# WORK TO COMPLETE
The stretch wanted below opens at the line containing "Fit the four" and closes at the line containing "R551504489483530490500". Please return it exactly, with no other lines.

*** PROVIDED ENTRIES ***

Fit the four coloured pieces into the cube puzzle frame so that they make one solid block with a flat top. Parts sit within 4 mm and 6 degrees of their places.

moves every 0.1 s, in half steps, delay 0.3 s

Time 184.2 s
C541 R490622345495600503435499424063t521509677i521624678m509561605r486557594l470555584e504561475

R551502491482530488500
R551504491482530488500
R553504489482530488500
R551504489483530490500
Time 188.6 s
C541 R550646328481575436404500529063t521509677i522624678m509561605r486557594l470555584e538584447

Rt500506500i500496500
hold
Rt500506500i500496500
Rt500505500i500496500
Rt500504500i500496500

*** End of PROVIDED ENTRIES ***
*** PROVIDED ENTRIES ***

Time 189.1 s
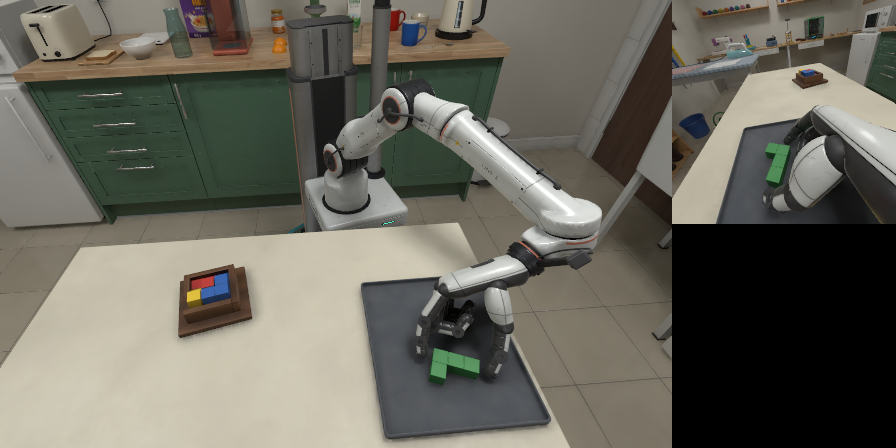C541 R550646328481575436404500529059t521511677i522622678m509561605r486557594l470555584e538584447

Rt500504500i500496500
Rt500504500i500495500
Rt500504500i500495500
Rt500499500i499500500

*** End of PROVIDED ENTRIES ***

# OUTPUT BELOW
Fit the four coloured pieces into the cube puzzle frame so that they make one solid block with a flat top. Parts sit within 4 mm and 6 degrees of their places.

moves every 0.1 s, in half steps, delay 0.3 s

Time 184.2 s
C541 R490622345495600503435499424063t521509677i521624678m509561605r486557594l470555584e504561475

R551502491482530488500
R551504491482530488500
R553504489482530488500
R551504489483530490500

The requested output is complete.